Lembro que em uma conversa com Jô na calçada do outro lado da rua em frente de casa, enquanto seu marido - meu primo - colocava água no motor do carro que teimava em não pegar, ela me disse essa frase, que para mim, que luto contra depressão, soou como um soco na boca do estômago e um murro no meio da cara! Fiquei desnorteada!

Que potência! Que mulher! Passou tudo isso na minha cabeça atordoada!
"O câncer curou minha depressão", dessa forma! 

Pensei comigo, as pessoas precisam ouvir essa história! Precisam se inspirar também! Dai surgiu a ideia da entrevista, que agradeço aos céus por ela ter aceito!

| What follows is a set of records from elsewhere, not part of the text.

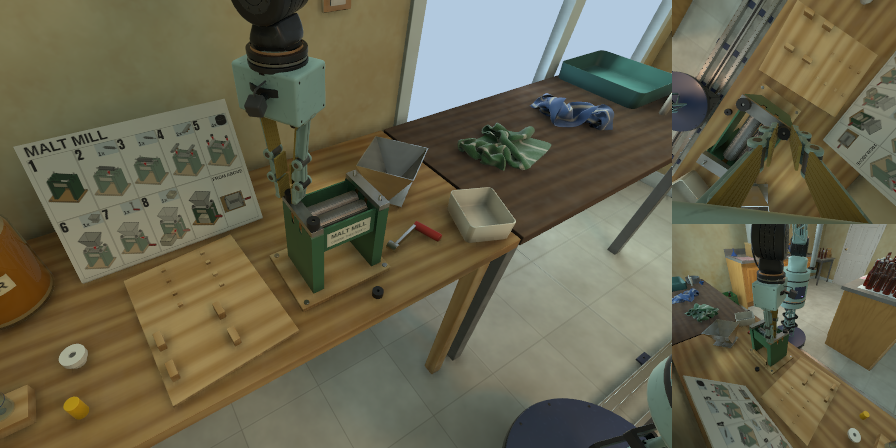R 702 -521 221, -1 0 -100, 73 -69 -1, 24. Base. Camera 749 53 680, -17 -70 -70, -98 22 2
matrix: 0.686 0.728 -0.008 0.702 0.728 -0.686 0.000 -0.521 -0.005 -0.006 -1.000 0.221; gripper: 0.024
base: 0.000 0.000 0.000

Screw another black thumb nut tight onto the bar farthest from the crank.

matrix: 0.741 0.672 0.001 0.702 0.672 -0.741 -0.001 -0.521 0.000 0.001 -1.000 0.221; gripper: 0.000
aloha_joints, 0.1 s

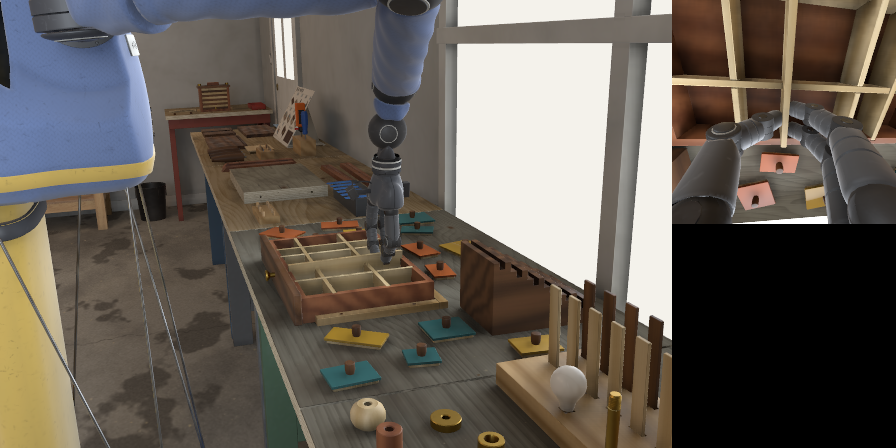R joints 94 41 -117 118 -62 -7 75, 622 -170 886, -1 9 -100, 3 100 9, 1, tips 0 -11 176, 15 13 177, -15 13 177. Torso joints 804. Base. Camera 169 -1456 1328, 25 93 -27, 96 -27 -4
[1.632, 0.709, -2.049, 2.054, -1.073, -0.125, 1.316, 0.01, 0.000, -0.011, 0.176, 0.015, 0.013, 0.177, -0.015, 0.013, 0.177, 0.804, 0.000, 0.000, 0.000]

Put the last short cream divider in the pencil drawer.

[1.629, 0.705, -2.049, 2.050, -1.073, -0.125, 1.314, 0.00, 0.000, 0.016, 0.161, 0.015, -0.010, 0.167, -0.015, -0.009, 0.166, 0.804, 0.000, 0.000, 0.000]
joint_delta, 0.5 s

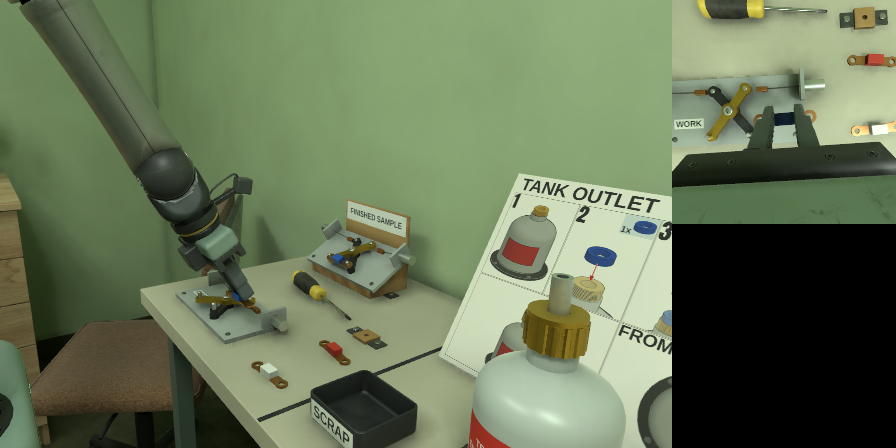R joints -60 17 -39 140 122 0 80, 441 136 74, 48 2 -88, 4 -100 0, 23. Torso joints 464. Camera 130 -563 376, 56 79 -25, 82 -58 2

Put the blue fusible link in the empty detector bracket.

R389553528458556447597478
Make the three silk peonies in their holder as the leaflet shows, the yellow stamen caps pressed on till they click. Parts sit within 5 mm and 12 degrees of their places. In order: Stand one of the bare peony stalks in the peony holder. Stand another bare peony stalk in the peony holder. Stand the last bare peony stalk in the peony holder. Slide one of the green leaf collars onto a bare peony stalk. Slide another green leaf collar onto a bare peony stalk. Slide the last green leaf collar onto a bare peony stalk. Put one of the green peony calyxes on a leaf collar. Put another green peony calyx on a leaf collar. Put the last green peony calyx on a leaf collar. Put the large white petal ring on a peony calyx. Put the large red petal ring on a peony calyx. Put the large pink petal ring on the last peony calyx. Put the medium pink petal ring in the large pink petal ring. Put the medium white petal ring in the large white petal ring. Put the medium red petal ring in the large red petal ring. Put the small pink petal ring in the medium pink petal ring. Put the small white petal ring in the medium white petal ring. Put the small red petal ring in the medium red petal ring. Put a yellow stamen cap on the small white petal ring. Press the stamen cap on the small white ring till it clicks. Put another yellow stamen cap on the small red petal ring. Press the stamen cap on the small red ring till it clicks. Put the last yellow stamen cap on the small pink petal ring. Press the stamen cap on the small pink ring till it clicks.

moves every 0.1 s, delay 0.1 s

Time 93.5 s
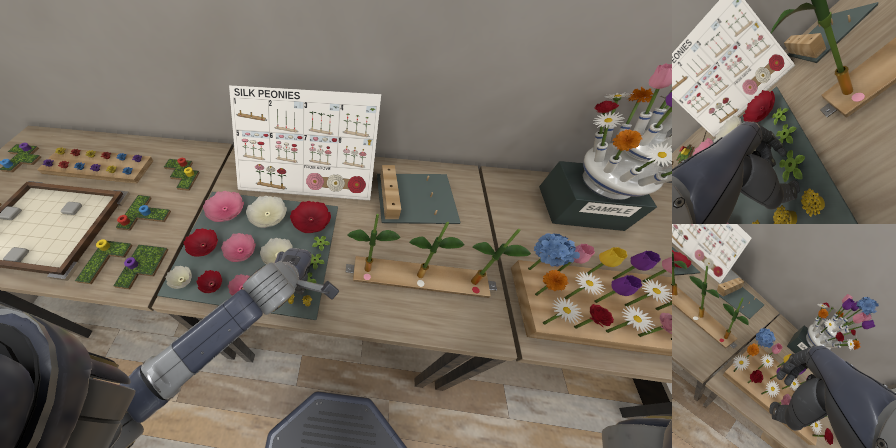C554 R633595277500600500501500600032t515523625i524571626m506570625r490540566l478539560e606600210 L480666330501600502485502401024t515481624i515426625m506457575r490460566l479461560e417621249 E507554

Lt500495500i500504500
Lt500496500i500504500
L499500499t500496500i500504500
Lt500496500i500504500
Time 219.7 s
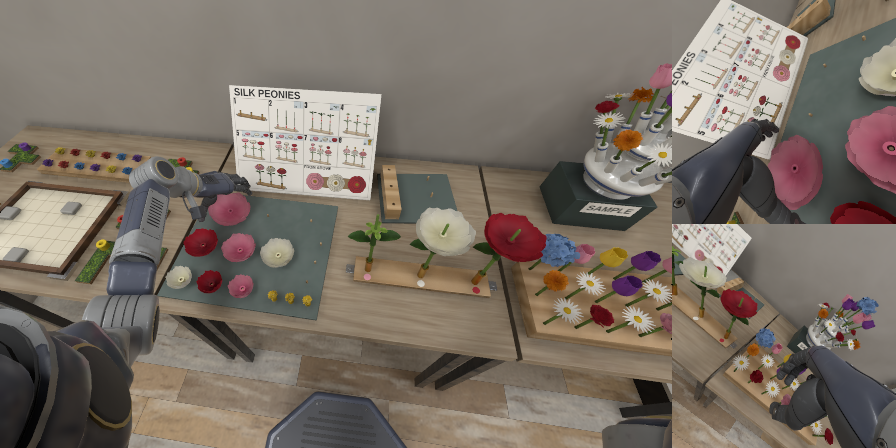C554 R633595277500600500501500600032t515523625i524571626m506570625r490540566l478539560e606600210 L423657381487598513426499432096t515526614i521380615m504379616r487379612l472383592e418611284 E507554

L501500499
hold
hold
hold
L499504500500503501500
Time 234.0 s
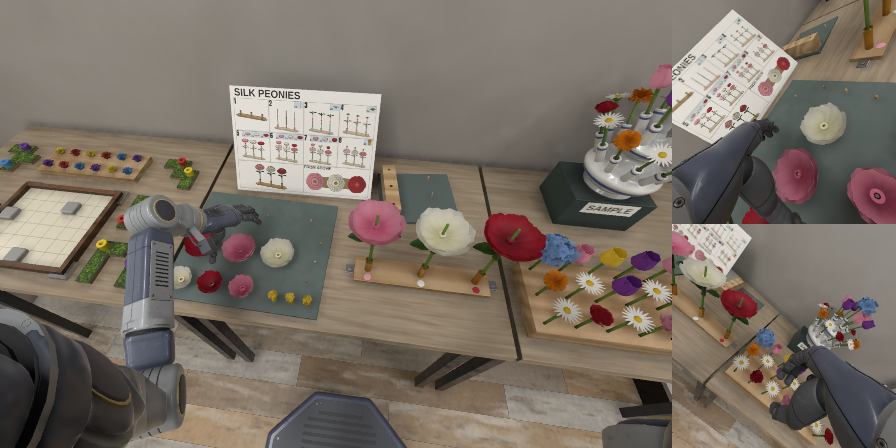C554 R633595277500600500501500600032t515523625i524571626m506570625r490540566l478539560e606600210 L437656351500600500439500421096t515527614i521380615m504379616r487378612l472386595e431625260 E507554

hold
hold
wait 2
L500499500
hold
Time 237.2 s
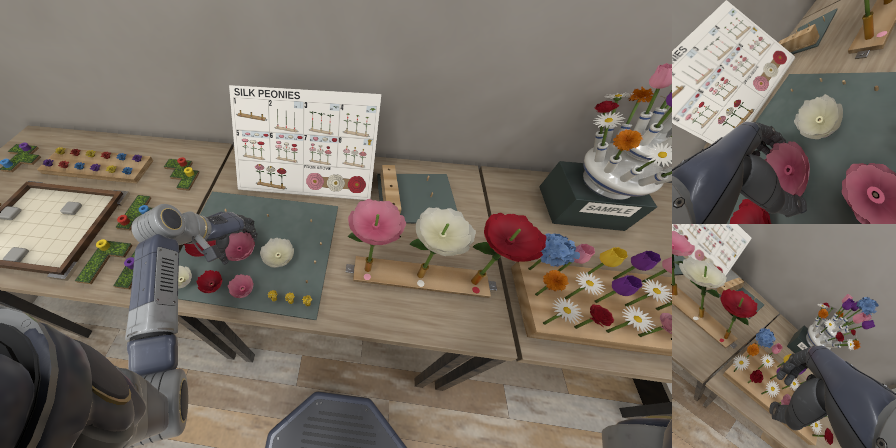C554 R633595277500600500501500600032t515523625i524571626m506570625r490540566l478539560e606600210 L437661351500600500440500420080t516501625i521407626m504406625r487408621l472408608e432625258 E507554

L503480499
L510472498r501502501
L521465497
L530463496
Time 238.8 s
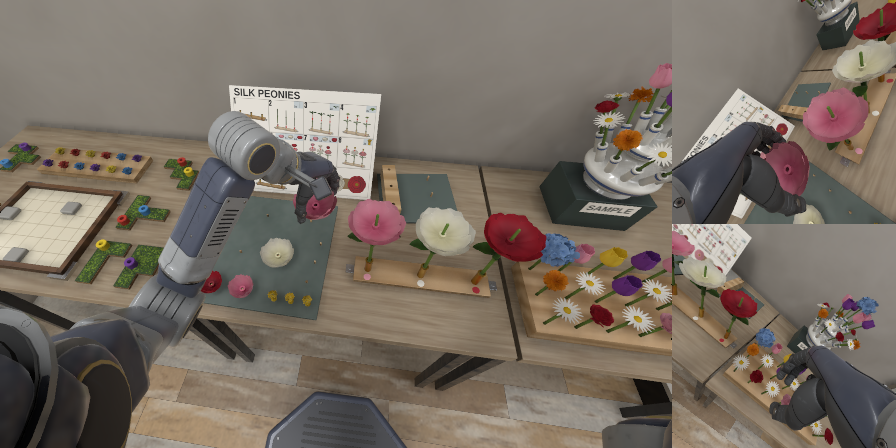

O CÂNCER CUROU MINHA DEPRESSÃO!

Uma inspiração de vida!

Por Janaína Arruda com supervisão de José Trindade

A frase título dessa entrevista causa um impacto e uma imediata interrogação na cabeça. Como assim ou não entendi, são as mais comuns.

Ela foi proferida por Josélia Rodrigues Ribeiro, mulher, empreendedora, mãe e esposa de 33 anos. Ela também foi modelo na sua juventude, com seus longos cabelos cacheados e olhos verdes. Só uma coisa atrapalhava sua completa felicidade junto sua família. Ela sofria de uma tremenda depressão. Josélia conta com muita clareza que tentou suicídio três vezes. Só que, como num passe de mágica surgiu uma doença, ainda mais terrível para qualquer ser humano, mas para ela não.  

 Imagem: Arquivo Pessoal

Aos 32 anos, há um ano e meio, em um auto-exame de rotina descobriu um nódulo, que após exames e busca da própria pelo diagnóstico correto, se constatou a notícia que ninguém quer ouvir: carcinoma e uma das formas de tratamento que nenhuma mulher quer passar: mastectomia (a retirada total da mama)

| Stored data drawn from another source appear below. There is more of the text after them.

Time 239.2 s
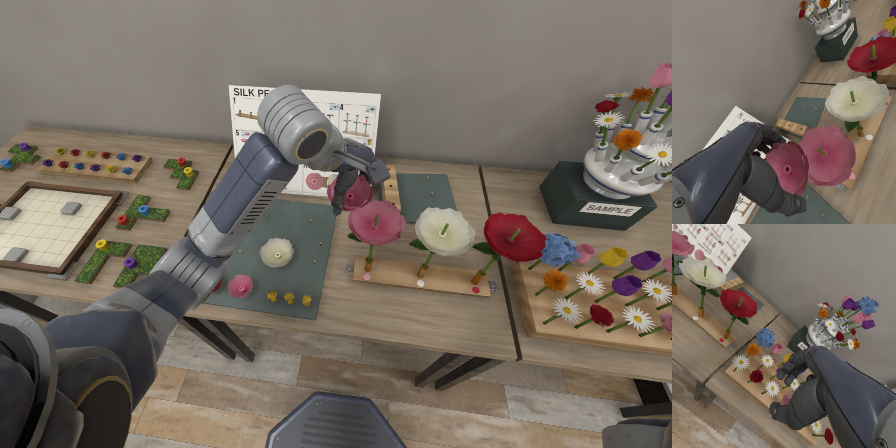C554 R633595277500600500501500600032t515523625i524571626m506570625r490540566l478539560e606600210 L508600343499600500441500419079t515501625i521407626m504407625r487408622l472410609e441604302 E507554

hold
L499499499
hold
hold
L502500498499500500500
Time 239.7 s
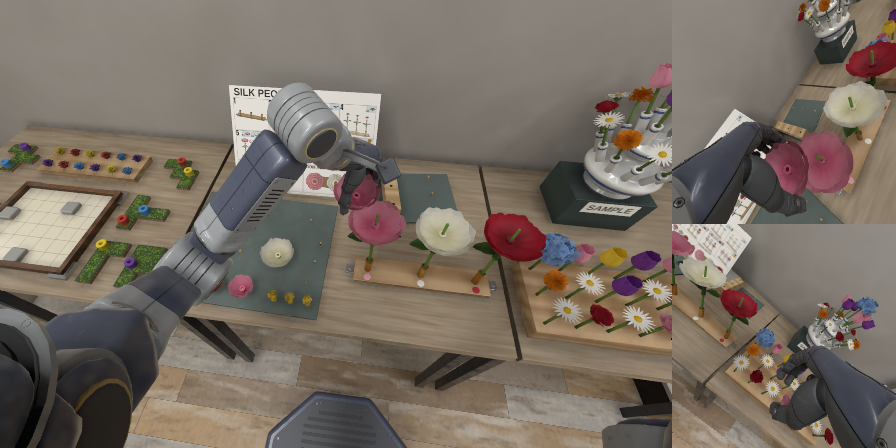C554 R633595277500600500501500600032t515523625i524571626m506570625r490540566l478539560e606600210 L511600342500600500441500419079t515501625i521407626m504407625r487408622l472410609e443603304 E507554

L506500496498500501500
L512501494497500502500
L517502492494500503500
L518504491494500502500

Mas ao contrário de pessoas que ouvem o diagnóstico e se abalam, questionam a vida e vêm seu mundo ruir. Ela se sentiu esperançosa, como há tempos não se sentia. Pois, segundo ela “foi quando tive vontade de viver”. E para isso precisaria de forças que não tinha antes, devido à condição clínica de depressão, para lutar. A seguir, Josélia nos conta como foi seu processo.

 Imagem: Janaína Arruda

Janaland Como era sua vida antes ter um diagnóstico de câncer?
Josélia: Bom, eu passei por um processo de depressão muito forte. Assim, a vida para mim não tinha sentido nenhum. Eu quis me matar, tentei suicídio três vezes. Tomei medicação e tem coisas que não lembro muito bem. Tem coisas que eram tão fortes, que tinha dia eu não conseguia levantar da cama. Não conseguia, não queria nem tomar banho, não conseguia dar amor para minha filha, para meu marido. Eu tava me entregando, literalmente (sic). Eu queria morrer! A minha vida tava de cabeça para baixo. 

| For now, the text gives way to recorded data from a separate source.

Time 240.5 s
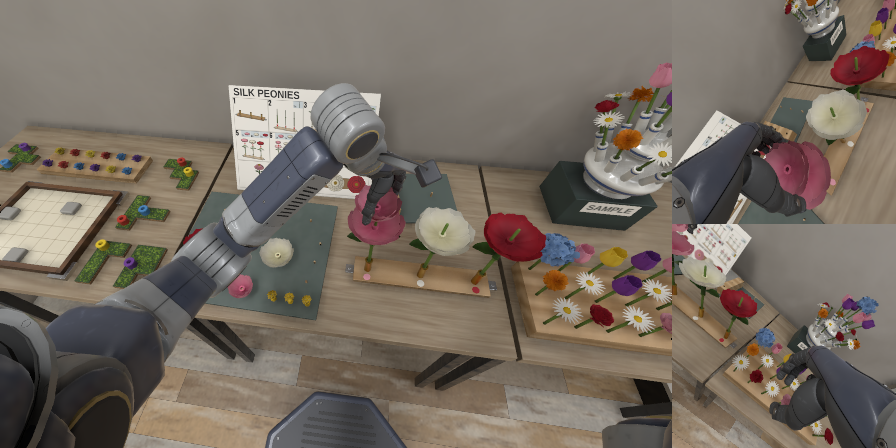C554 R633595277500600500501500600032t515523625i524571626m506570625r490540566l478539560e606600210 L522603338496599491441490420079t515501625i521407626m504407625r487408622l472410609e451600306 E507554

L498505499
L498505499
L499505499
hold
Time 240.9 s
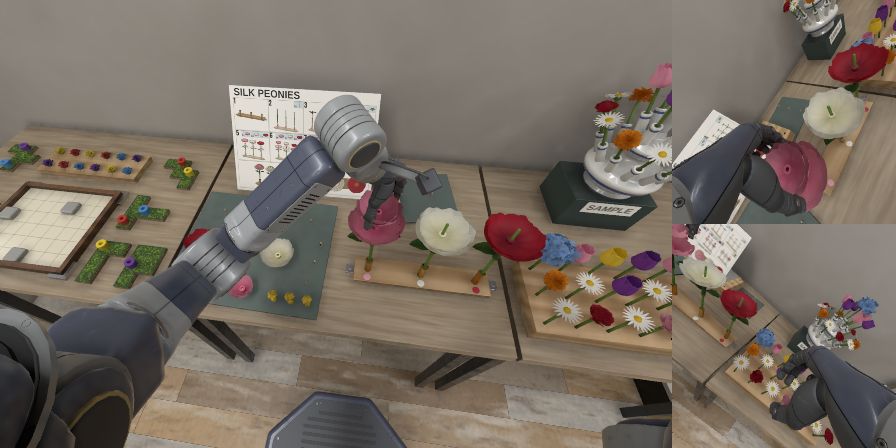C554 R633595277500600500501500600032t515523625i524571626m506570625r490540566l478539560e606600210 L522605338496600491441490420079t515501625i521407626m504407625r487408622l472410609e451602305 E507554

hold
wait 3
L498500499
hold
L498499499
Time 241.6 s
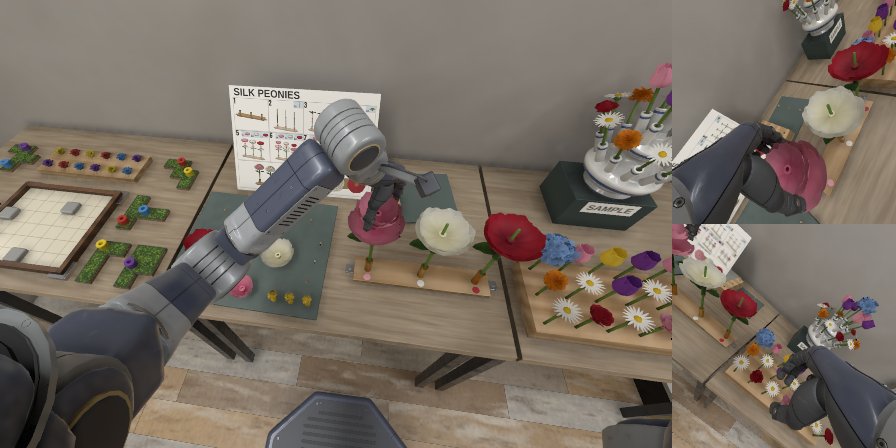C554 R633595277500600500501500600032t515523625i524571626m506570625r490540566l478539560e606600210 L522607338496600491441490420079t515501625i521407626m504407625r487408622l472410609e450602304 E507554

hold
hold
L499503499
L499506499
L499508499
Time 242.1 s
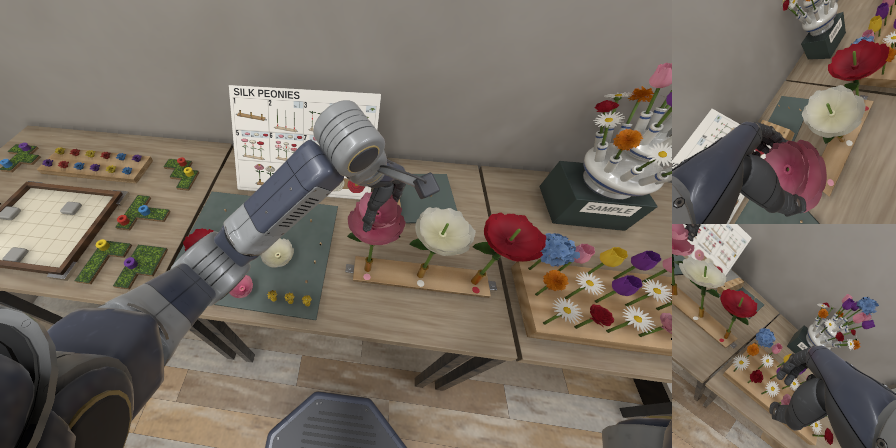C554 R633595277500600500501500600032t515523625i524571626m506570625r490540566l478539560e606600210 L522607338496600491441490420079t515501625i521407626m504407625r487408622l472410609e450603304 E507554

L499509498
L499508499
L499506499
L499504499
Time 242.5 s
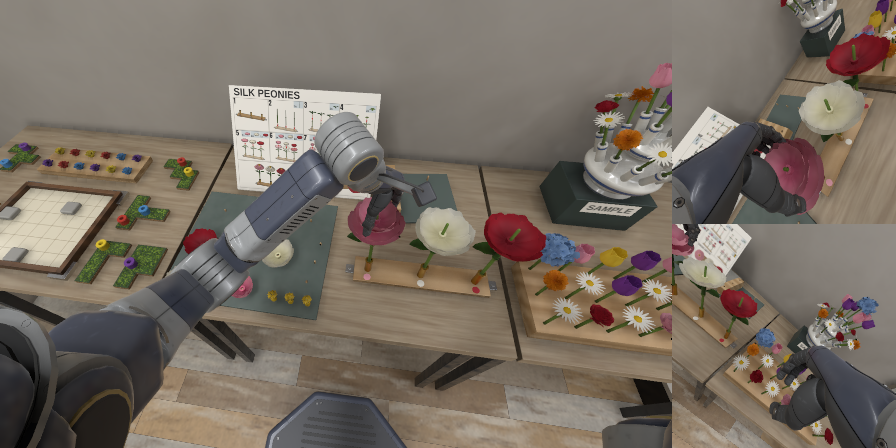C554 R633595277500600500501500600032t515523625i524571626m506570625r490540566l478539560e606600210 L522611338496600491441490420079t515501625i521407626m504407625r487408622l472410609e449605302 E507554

Janaland E essa depressão você tratava ou não estava tratando nesse momento?
Josélia: Não, eu não estava tratando. Até porque as pessoas acham que depressão é uma coisa banal. Que você está inventando, que você está fingindo, para obter alguma coisa. Até que meu esposo começou a me analisar e viu que estava muito grave o que estava acontecendo comigo e me levou no médico, e ai eu fui em uma psicóloga maravilhosa que, eu acho que tem tudo a ver você conhecer uma pessoa, um psicólogo que se identifica com você. E consegue passar para você aquilo que você precisa saber. Porque tem coisas da gente que nem a gente sabe! Então a gente precisa descobrir “quem é você”. Então para mim conhecer ela foi maravilhoso! E eu comecei a me tratar com ela e ela nunca falou o que eu deveria fazer. Eu já tinha ido em outros psicólogos, mas eles sempre queriam me mostrar o que eu tinha de fazer e para mim não era isso. Eu queria descobrir o que eu tinha de fazer por mim mesma, e não alguém falando “você tem que ser assim”. E ela me mostrou, me fez ver o que eu era. E ai eu comecei a me descobrir. 

 Imagem: Jéssika Arruda

Janaland Quantos anos você tinha quando você começou a tratar a depressão?
Josélia: Eu estava com 32. Tem um ano e pouco. 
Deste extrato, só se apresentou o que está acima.